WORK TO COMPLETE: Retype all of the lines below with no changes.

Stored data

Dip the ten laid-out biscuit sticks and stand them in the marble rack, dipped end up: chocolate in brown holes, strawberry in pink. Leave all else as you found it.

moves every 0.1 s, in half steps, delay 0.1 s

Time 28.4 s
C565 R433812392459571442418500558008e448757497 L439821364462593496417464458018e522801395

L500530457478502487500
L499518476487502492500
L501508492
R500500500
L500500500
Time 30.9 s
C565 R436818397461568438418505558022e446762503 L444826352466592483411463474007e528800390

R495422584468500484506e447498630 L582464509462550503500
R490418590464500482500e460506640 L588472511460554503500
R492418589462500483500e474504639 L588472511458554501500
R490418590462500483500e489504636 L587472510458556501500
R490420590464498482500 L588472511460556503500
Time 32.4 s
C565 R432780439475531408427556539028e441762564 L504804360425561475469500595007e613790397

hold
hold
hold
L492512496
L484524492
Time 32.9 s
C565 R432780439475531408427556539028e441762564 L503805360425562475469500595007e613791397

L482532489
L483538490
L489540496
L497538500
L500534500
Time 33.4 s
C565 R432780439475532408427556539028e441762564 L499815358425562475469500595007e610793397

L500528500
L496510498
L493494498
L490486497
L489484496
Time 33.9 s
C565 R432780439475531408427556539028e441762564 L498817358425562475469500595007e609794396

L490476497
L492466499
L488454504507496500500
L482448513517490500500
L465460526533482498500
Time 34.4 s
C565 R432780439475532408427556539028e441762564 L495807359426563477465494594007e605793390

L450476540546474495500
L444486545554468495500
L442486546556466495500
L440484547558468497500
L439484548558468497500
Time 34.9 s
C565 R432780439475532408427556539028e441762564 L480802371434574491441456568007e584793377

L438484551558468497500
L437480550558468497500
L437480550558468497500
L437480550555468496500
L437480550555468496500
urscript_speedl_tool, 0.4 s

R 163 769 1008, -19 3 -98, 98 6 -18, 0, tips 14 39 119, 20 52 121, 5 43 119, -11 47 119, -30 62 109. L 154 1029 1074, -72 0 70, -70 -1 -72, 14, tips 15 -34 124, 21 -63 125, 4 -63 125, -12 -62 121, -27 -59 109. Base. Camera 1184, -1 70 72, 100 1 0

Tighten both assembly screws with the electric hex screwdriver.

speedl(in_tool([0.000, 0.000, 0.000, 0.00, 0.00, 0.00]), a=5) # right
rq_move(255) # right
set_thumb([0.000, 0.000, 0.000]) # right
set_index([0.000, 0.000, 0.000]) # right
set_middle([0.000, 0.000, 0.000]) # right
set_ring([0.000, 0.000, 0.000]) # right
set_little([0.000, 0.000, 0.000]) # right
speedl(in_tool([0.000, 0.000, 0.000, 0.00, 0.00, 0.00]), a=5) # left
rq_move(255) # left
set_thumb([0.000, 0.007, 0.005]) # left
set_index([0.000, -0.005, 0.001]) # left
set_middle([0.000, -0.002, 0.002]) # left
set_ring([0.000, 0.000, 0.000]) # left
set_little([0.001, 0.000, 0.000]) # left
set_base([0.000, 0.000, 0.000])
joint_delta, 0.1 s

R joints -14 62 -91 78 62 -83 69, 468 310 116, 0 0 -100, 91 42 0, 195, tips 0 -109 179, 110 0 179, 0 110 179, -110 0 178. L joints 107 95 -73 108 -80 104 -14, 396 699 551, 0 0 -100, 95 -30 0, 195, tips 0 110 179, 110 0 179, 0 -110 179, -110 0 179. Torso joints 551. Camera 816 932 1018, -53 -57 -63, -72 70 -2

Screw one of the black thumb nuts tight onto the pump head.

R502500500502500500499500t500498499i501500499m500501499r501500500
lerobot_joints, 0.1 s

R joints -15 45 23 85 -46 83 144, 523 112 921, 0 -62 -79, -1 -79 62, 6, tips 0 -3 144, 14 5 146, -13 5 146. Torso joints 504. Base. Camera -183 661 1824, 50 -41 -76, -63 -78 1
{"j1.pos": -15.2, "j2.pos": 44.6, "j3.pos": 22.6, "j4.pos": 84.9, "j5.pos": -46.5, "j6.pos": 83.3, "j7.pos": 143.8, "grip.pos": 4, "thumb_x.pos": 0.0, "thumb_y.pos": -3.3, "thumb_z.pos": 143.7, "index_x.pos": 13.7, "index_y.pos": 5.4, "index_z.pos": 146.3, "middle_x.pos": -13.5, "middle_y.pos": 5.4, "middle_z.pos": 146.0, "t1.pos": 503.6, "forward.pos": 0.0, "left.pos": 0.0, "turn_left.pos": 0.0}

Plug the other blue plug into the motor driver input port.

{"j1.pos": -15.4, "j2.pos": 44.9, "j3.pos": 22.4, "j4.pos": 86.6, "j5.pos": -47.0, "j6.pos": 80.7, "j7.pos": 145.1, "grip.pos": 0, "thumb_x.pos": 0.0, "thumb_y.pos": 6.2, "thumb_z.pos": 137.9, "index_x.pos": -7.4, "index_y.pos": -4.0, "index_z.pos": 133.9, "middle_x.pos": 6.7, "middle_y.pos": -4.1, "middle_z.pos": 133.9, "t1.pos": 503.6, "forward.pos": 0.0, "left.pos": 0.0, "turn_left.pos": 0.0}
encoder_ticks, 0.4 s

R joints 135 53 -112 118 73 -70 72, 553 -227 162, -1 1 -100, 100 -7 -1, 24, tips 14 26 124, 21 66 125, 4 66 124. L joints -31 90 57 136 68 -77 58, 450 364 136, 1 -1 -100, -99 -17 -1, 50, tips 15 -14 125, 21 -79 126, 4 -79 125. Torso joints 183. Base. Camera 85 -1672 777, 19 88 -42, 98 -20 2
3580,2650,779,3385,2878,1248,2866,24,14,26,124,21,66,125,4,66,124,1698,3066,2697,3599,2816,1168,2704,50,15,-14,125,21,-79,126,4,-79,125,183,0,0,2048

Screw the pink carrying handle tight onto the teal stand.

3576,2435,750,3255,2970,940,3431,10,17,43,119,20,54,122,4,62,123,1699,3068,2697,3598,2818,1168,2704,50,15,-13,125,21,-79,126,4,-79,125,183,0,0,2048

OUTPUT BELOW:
Dip the ten laid-out biscuit sticks and stand them in the marble rack, dipped end up: chocolate in brown holes, strawberry in pink. Leave all else as you found it.

moves every 0.1 s, in half steps, delay 0.1 s

Time 28.4 s
C565 R433812392459571442418500558008e448757497 L439821364462593496417464458018e522801395

L500530457478502487500
L499518476487502492500
L501508492
R500500500
L500500500
Time 30.9 s
C565 R436818397461568438418505558022e446762503 L444826352466592483411463474007e528800390

R495422584468500484506e447498630 L582464509462550503500
R490418590464500482500e460506640 L588472511460554503500
R492418589462500483500e474504639 L588472511458554501500
R490418590462500483500e489504636 L587472510458556501500
R490420590464498482500 L588472511460556503500
Time 32.4 s
C565 R432780439475531408427556539028e441762564 L504804360425561475469500595007e613790397

hold
hold
hold
L492512496
L484524492
Time 32.9 s
C565 R432780439475531408427556539028e441762564 L503805360425562475469500595007e613791397

L482532489
L483538490
L489540496
L497538500
L500534500
Time 33.4 s
C565 R432780439475532408427556539028e441762564 L499815358425562475469500595007e610793397

L500528500
L496510498
L493494498
L490486497
L489484496
Time 33.9 s
C565 R432780439475531408427556539028e441762564 L498817358425562475469500595007e609794396

L490476497
L492466499
L488454504507496500500
L482448513517490500500
L465460526533482498500
Time 34.4 s
C565 R432780439475532408427556539028e441762564 L495807359426563477465494594007e605793390

L450476540546474495500
L444486545554468495500
L442486546556466495500
L440484547558468497500
L439484548558468497500
Time 34.9 s
C565 R432780439475532408427556539028e441762564 L480802371434574491441456568007e584793377

L438484551558468497500
L437480550558468497500
L437480550558468497500
L437480550555468496500
L437480550555468496500
urscript_speedl_tool, 0.4 s

R 163 769 1008, -19 3 -98, 98 6 -18, 0, tips 14 39 119, 20 52 121, 5 43 119, -11 47 119, -30 62 109. L 154 1029 1074, -72 0 70, -70 -1 -72, 14, tips 15 -34 124, 21 -63 125, 4 -63 125, -12 -62 121, -27 -59 109. Base. Camera 1184, -1 70 72, 100 1 0

Tighten both assembly screws with the electric hex screwdriver.

speedl(in_tool([0.000, 0.000, 0.000, 0.00, 0.00, 0.00]), a=5) # right
rq_move(255) # right
set_thumb([0.000, 0.000, 0.000]) # right
set_index([0.000, 0.000, 0.000]) # right
set_middle([0.000, 0.000, 0.000]) # right
set_ring([0.000, 0.000, 0.000]) # right
set_little([0.000, 0.000, 0.000]) # right
speedl(in_tool([0.000, 0.000, 0.000, 0.00, 0.00, 0.00]), a=5) # left
rq_move(255) # left
set_thumb([0.000, 0.007, 0.005]) # left
set_index([0.000, -0.005, 0.001]) # left
set_middle([0.000, -0.002, 0.002]) # left
set_ring([0.000, 0.000, 0.000]) # left
set_little([0.001, 0.000, 0.000]) # left
set_base([0.000, 0.000, 0.000])
joint_delta, 0.1 s

R joints -14 62 -91 78 62 -83 69, 468 310 116, 0 0 -100, 91 42 0, 195, tips 0 -109 179, 110 0 179, 0 110 179, -110 0 178. L joints 107 95 -73 108 -80 104 -14, 396 699 551, 0 0 -100, 95 -30 0, 195, tips 0 110 179, 110 0 179, 0 -110 179, -110 0 179. Torso joints 551. Camera 816 932 1018, -53 -57 -63, -72 70 -2

Screw one of the black thumb nuts tight onto the pump head.

R502500500502500500499500t500498499i501500499m500501499r501500500
lerobot_joints, 0.1 s

R joints -15 45 23 85 -46 83 144, 523 112 921, 0 -62 -79, -1 -79 62, 6, tips 0 -3 144, 14 5 146, -13 5 146. Torso joints 504. Base. Camera -183 661 1824, 50 -41 -76, -63 -78 1
{"j1.pos": -15.2, "j2.pos": 44.6, "j3.pos": 22.6, "j4.pos": 84.9, "j5.pos": -46.5, "j6.pos": 83.3, "j7.pos": 143.8, "grip.pos": 4, "thumb_x.pos": 0.0, "thumb_y.pos": -3.3, "thumb_z.pos": 143.7, "index_x.pos": 13.7, "index_y.pos": 5.4, "index_z.pos": 146.3, "middle_x.pos": -13.5, "middle_y.pos": 5.4, "middle_z.pos": 146.0, "t1.pos": 503.6, "forward.pos": 0.0, "left.pos": 0.0, "turn_left.pos": 0.0}

Plug the other blue plug into the motor driver input port.

{"j1.pos": -15.4, "j2.pos": 44.9, "j3.pos": 22.4, "j4.pos": 86.6, "j5.pos": -47.0, "j6.pos": 80.7, "j7.pos": 145.1, "grip.pos": 0, "thumb_x.pos": 0.0, "thumb_y.pos": 6.2, "thumb_z.pos": 137.9, "index_x.pos": -7.4, "index_y.pos": -4.0, "index_z.pos": 133.9, "middle_x.pos": 6.7, "middle_y.pos": -4.1, "middle_z.pos": 133.9, "t1.pos": 503.6, "forward.pos": 0.0, "left.pos": 0.0, "turn_left.pos": 0.0}
encoder_ticks, 0.4 s

R joints 135 53 -112 118 73 -70 72, 553 -227 162, -1 1 -100, 100 -7 -1, 24, tips 14 26 124, 21 66 125, 4 66 124. L joints -31 90 57 136 68 -77 58, 450 364 136, 1 -1 -100, -99 -17 -1, 50, tips 15 -14 125, 21 -79 126, 4 -79 125. Torso joints 183. Base. Camera 85 -1672 777, 19 88 -42, 98 -20 2
3580,2650,779,3385,2878,1248,2866,24,14,26,124,21,66,125,4,66,124,1698,3066,2697,3599,2816,1168,2704,50,15,-14,125,21,-79,126,4,-79,125,183,0,0,2048

Screw the pink carrying handle tight onto the teal stand.

3576,2435,750,3255,2970,940,3431,10,17,43,119,20,54,122,4,62,123,1699,3068,2697,3598,2818,1168,2704,50,15,-13,125,21,-79,126,4,-79,125,183,0,0,2048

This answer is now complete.